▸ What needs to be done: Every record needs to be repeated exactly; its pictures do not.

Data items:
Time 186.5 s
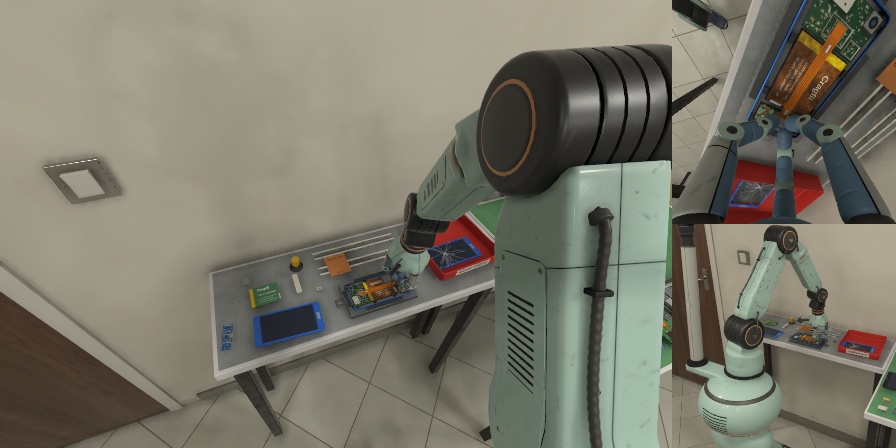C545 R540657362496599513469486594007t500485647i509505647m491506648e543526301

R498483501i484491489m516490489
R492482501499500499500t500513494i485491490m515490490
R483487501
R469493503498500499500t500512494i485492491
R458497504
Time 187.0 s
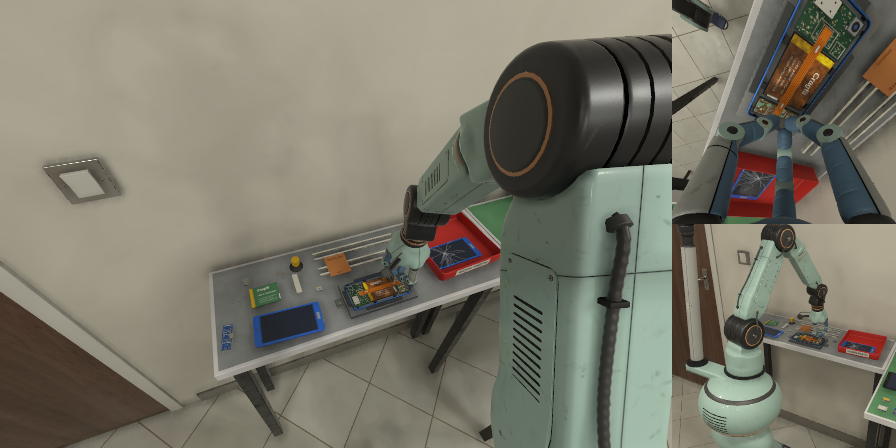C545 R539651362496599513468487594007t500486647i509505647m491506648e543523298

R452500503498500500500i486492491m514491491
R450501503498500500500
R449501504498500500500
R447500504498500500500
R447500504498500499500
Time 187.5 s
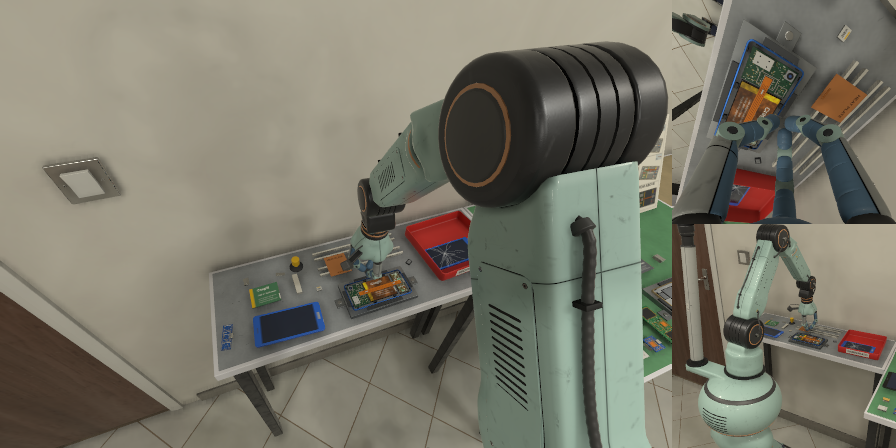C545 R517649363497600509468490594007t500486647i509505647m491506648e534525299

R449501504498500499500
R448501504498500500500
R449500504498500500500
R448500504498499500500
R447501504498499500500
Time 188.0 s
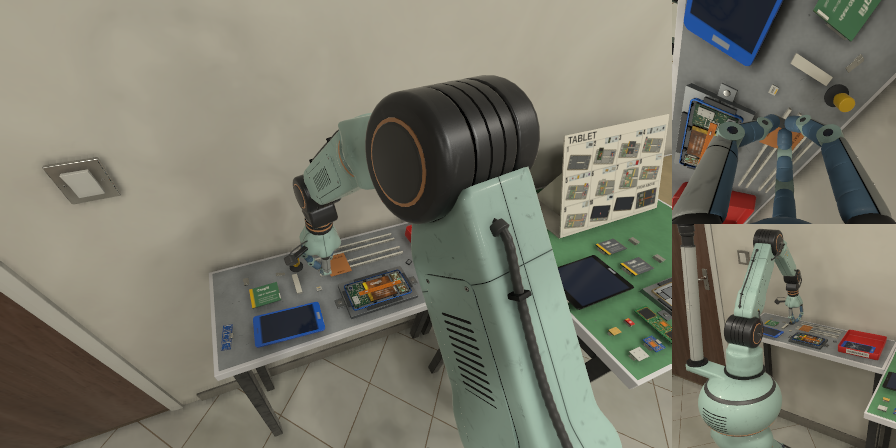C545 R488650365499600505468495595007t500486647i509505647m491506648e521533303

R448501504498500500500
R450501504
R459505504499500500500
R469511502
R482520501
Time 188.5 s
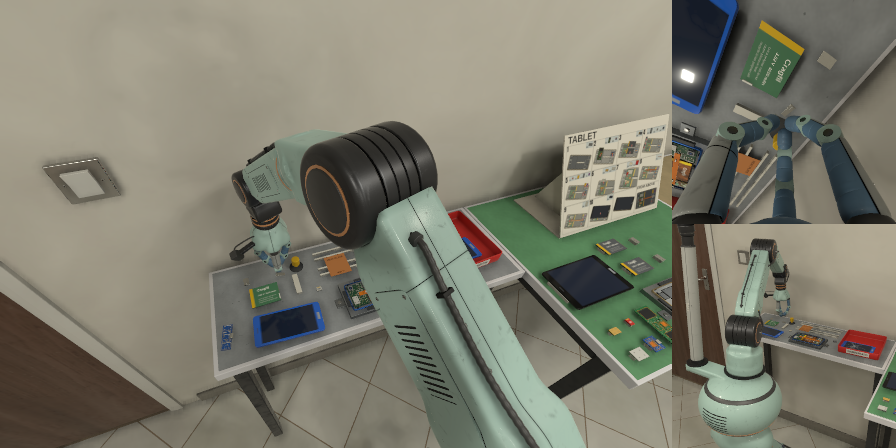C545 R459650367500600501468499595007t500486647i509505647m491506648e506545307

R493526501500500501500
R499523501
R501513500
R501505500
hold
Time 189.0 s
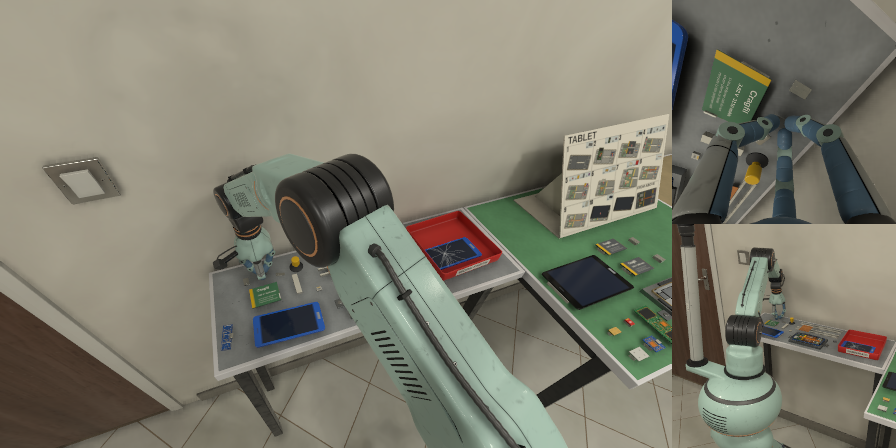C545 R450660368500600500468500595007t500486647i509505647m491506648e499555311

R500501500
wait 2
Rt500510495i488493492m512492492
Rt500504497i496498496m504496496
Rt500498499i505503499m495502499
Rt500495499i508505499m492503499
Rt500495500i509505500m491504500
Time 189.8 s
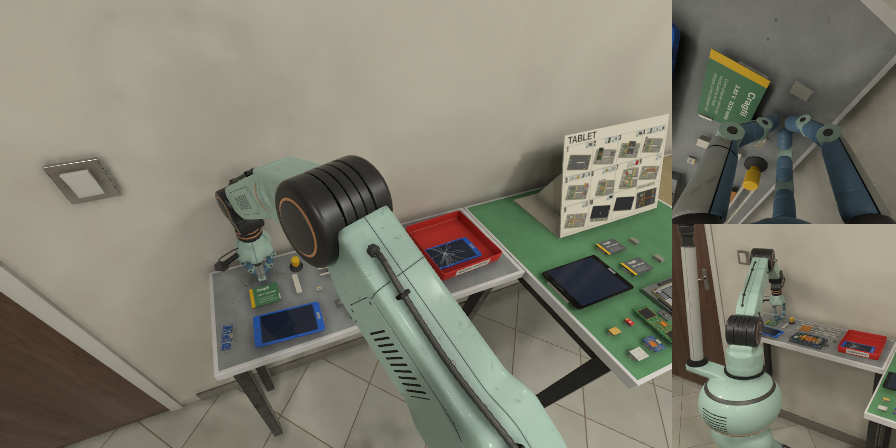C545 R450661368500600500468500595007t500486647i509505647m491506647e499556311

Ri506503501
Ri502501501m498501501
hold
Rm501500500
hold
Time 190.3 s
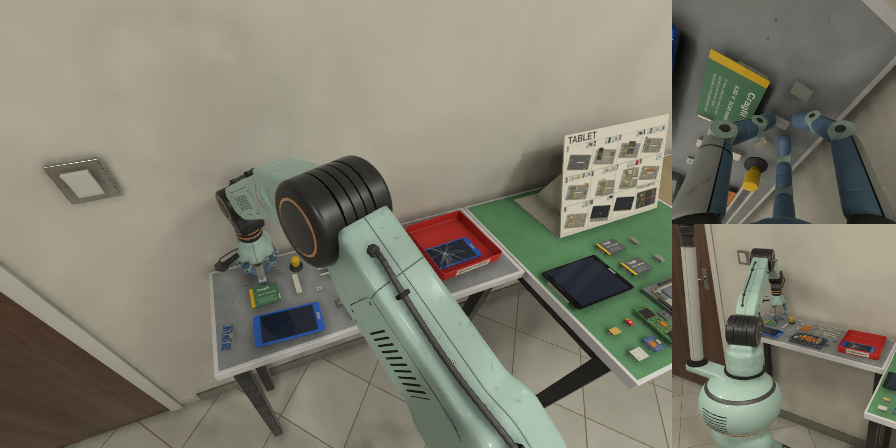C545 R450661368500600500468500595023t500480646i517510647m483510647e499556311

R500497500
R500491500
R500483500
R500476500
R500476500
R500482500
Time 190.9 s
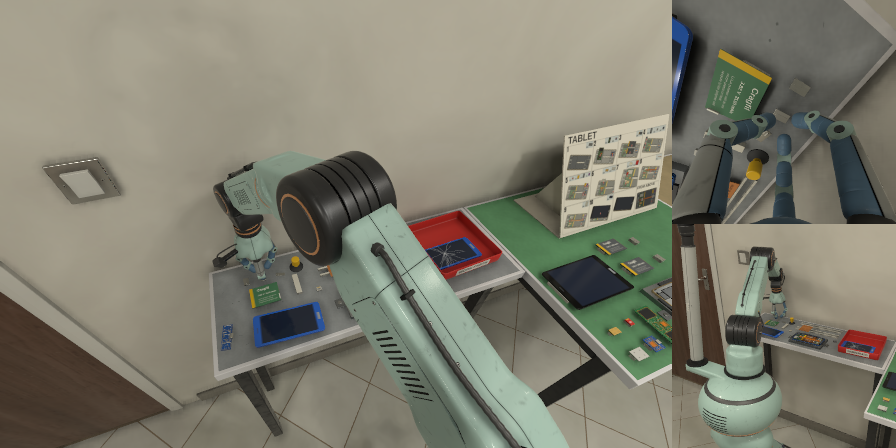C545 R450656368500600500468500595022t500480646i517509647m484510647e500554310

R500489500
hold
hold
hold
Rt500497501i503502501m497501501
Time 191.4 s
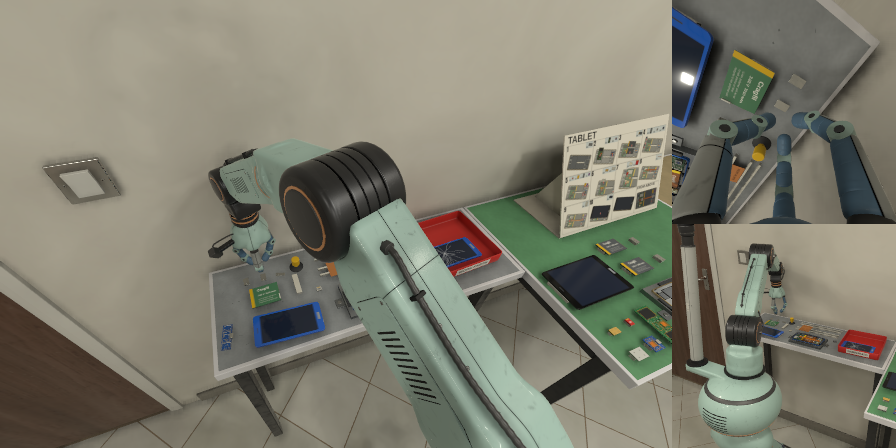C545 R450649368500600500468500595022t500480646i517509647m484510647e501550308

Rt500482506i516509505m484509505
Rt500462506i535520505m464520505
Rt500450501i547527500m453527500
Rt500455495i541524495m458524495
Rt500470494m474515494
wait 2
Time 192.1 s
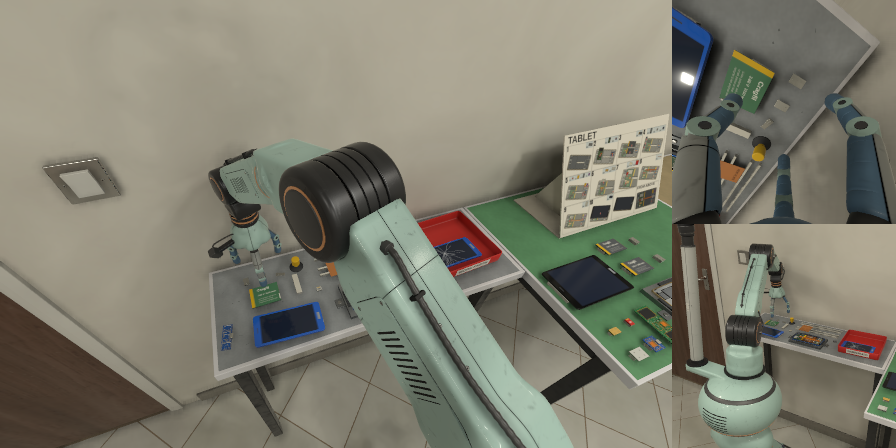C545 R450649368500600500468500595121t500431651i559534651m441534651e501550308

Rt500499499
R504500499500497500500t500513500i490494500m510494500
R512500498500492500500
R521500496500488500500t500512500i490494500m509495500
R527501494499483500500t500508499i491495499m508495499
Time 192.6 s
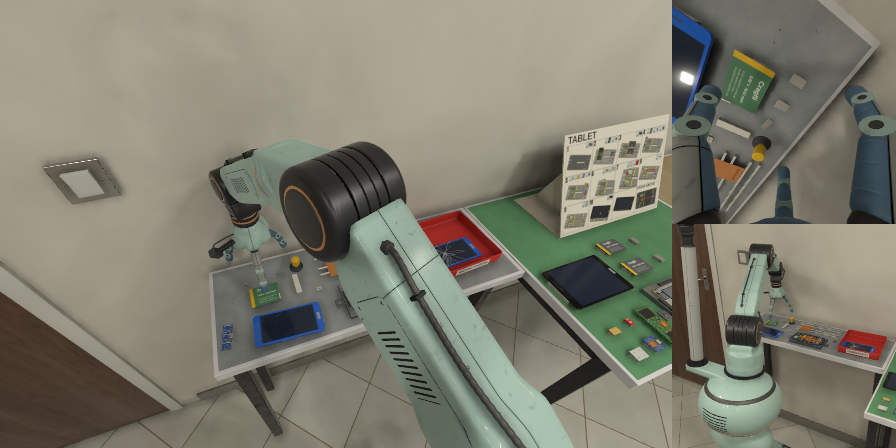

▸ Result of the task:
Time 186.5 s
C545 R540657362496599513469486594007t500485647i509505647m491506648e543526301

R498483501i484491489m516490489
R492482501499500499500t500513494i485491490m515490490
R483487501
R469493503498500499500t500512494i485492491
R458497504
Time 187.0 s
C545 R539651362496599513468487594007t500486647i509505647m491506648e543523298

R452500503498500500500i486492491m514491491
R450501503498500500500
R449501504498500500500
R447500504498500500500
R447500504498500499500
Time 187.5 s
C545 R517649363497600509468490594007t500486647i509505647m491506648e534525299

R449501504498500499500
R448501504498500500500
R449500504498500500500
R448500504498499500500
R447501504498499500500
Time 188.0 s
C545 R488650365499600505468495595007t500486647i509505647m491506648e521533303

R448501504498500500500
R450501504
R459505504499500500500
R469511502
R482520501
Time 188.5 s
C545 R459650367500600501468499595007t500486647i509505647m491506648e506545307

R493526501500500501500
R499523501
R501513500
R501505500
hold
Time 189.0 s
C545 R450660368500600500468500595007t500486647i509505647m491506648e499555311

R500501500
wait 2
Rt500510495i488493492m512492492
Rt500504497i496498496m504496496
Rt500498499i505503499m495502499
Rt500495499i508505499m492503499
Rt500495500i509505500m491504500
Time 189.8 s
C545 R450661368500600500468500595007t500486647i509505647m491506647e499556311

Ri506503501
Ri502501501m498501501
hold
Rm501500500
hold
Time 190.3 s
C545 R450661368500600500468500595023t500480646i517510647m483510647e499556311

R500497500
R500491500
R500483500
R500476500
R500476500
R500482500
Time 190.9 s
C545 R450656368500600500468500595022t500480646i517509647m484510647e500554310

R500489500
hold
hold
hold
Rt500497501i503502501m497501501
Time 191.4 s
C545 R450649368500600500468500595022t500480646i517509647m484510647e501550308

Rt500482506i516509505m484509505
Rt500462506i535520505m464520505
Rt500450501i547527500m453527500
Rt500455495i541524495m458524495
Rt500470494m474515494
wait 2
Time 192.1 s
C545 R450649368500600500468500595121t500431651i559534651m441534651e501550308

Rt500499499
R504500499500497500500t500513500i490494500m510494500
R512500498500492500500
R521500496500488500500t500512500i490494500m509495500
R527501494499483500500t500508499i491495499m508495499
Time 192.6 s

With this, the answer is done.